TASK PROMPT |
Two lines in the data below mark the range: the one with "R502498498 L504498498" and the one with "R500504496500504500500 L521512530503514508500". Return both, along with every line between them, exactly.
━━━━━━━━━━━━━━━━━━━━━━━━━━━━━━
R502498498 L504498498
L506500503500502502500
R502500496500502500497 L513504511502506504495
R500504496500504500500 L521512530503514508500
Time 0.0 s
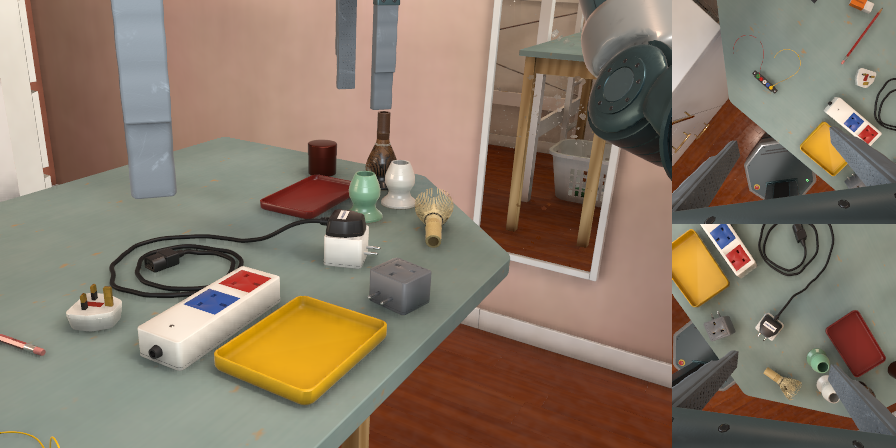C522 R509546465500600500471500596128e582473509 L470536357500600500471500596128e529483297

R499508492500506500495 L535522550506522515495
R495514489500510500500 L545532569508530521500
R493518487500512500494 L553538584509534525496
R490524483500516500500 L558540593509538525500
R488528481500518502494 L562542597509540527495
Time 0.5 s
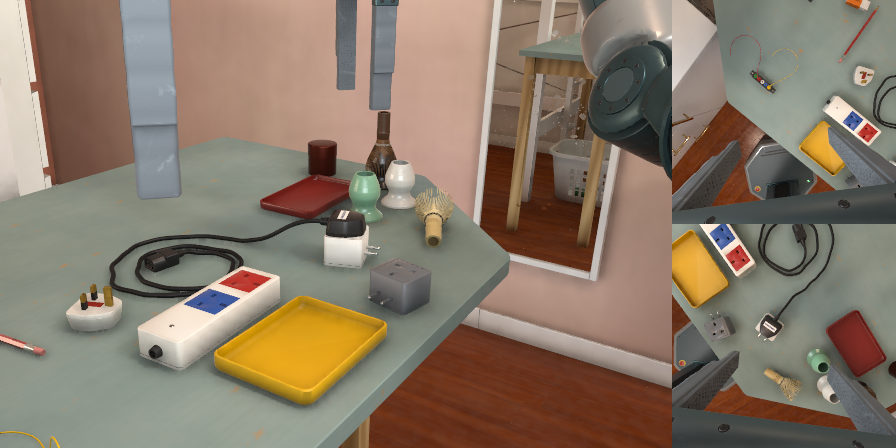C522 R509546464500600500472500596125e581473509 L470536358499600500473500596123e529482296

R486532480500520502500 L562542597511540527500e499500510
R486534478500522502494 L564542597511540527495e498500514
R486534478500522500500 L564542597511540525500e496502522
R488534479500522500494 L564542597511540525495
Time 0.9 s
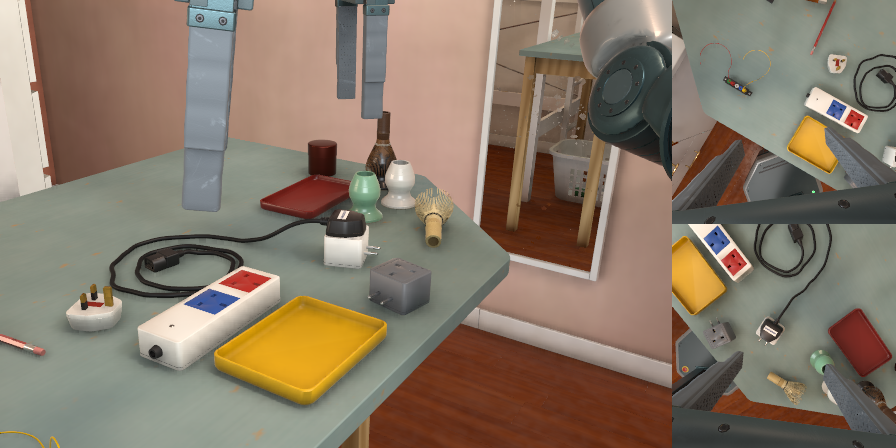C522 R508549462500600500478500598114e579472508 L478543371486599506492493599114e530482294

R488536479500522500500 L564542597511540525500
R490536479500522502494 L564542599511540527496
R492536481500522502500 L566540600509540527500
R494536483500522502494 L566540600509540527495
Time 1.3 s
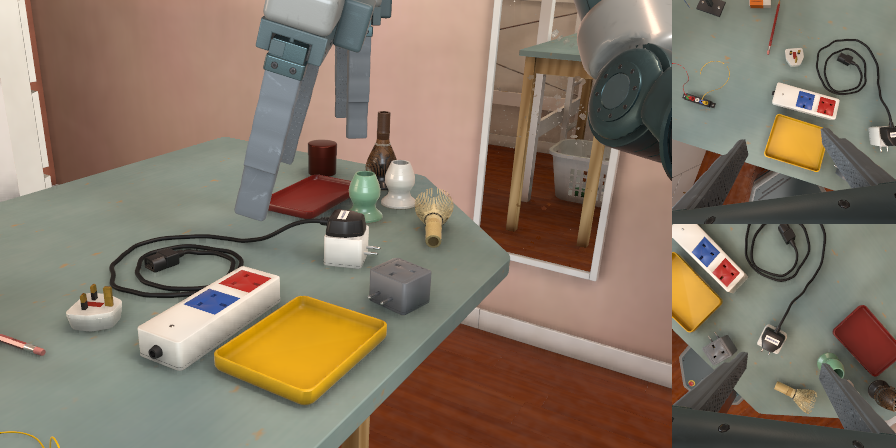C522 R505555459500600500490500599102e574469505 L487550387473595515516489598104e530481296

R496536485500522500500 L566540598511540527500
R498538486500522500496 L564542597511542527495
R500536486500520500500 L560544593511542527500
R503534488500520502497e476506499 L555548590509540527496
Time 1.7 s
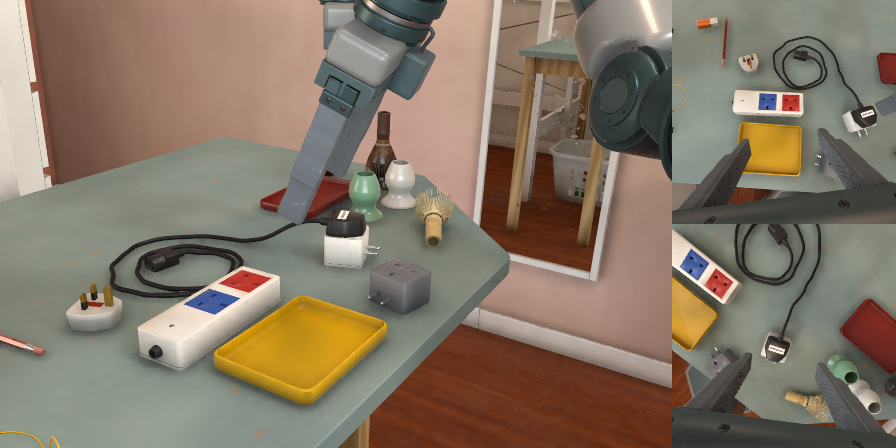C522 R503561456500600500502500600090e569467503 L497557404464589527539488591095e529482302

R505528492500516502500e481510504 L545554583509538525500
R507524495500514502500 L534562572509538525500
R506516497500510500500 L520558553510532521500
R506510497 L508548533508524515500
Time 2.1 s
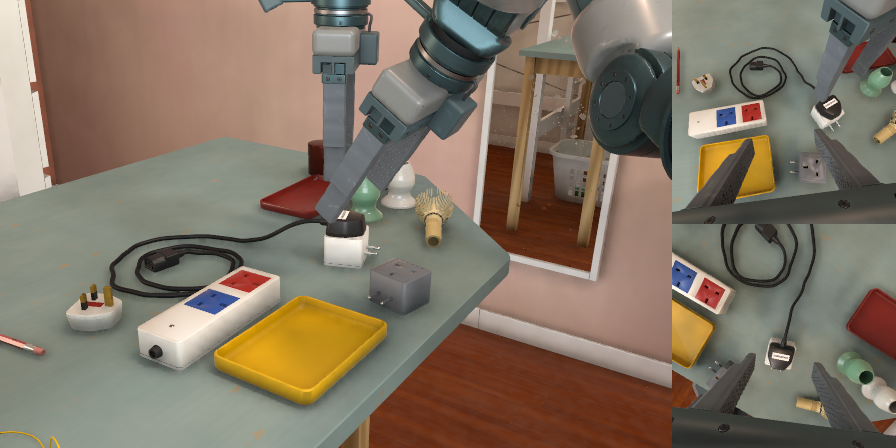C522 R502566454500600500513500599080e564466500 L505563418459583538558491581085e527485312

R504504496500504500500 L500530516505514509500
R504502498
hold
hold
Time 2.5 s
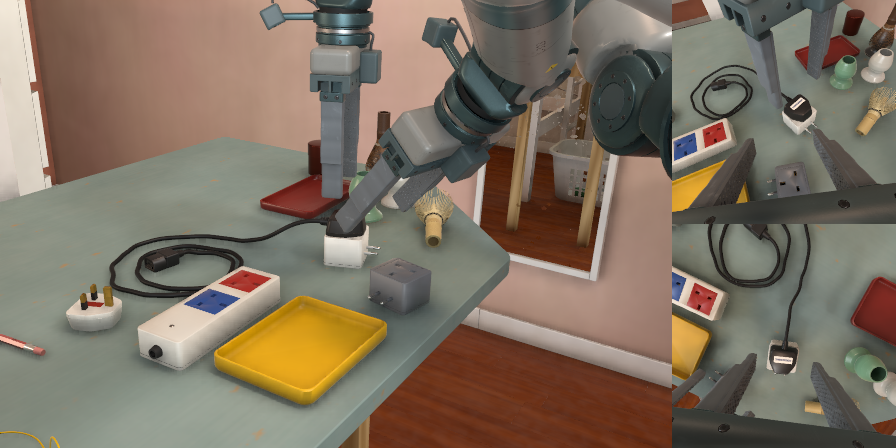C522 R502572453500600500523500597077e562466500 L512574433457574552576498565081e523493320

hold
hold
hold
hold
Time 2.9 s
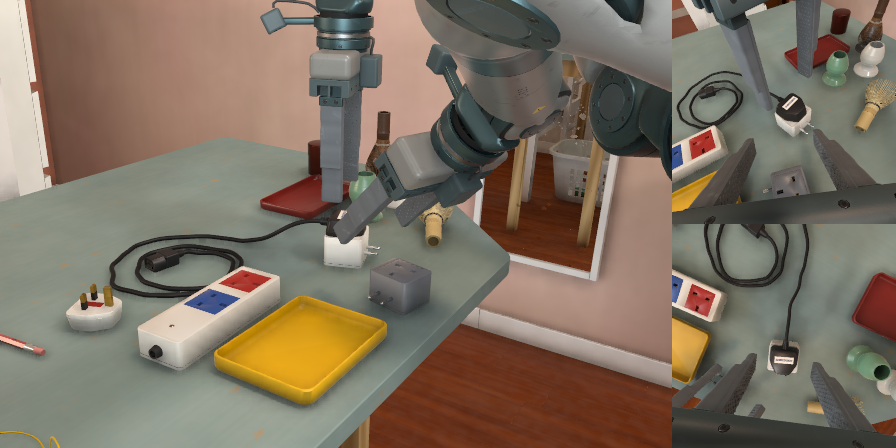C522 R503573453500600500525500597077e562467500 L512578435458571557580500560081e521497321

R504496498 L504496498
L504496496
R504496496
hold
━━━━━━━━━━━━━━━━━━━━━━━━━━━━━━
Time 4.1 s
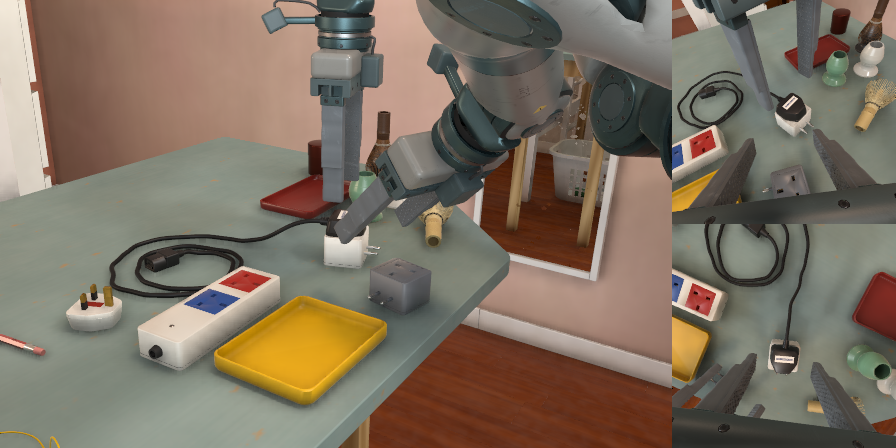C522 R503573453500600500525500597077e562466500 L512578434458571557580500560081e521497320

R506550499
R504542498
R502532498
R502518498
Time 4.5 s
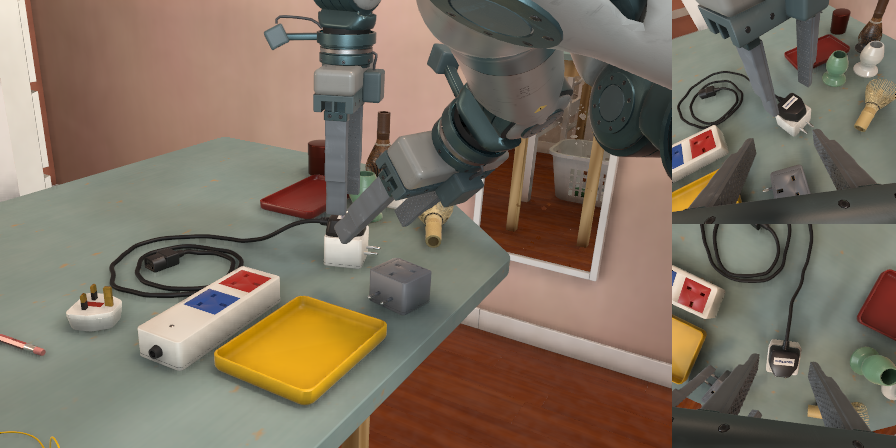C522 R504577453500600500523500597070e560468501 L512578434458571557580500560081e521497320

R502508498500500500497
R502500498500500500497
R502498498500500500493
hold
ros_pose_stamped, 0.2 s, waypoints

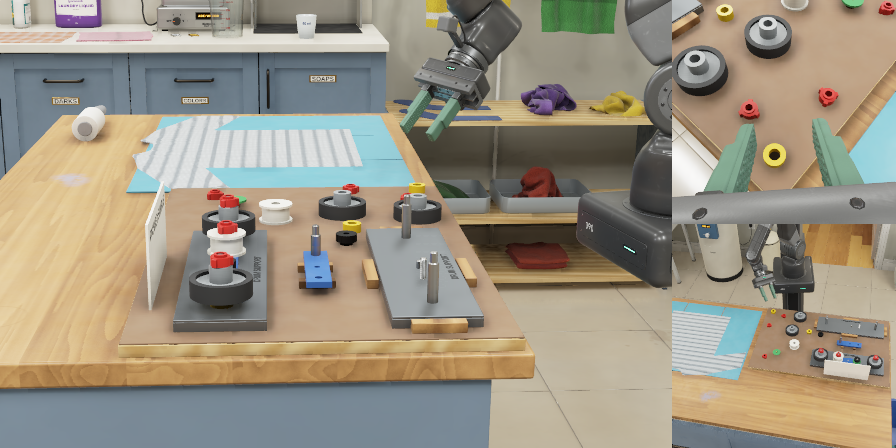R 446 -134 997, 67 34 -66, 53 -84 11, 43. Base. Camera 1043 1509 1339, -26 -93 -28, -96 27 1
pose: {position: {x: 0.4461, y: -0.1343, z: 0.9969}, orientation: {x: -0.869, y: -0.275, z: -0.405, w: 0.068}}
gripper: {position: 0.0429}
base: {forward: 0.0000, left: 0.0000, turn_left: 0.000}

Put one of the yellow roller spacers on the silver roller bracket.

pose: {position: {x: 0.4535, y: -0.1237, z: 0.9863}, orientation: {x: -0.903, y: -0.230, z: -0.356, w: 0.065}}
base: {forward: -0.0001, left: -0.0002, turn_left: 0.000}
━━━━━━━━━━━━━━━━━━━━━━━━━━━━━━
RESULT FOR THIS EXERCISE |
R502498498 L504498498
L506500503500502502500
R502500496500502500497 L513504511502506504495
R500504496500504500500 L521512530503514508500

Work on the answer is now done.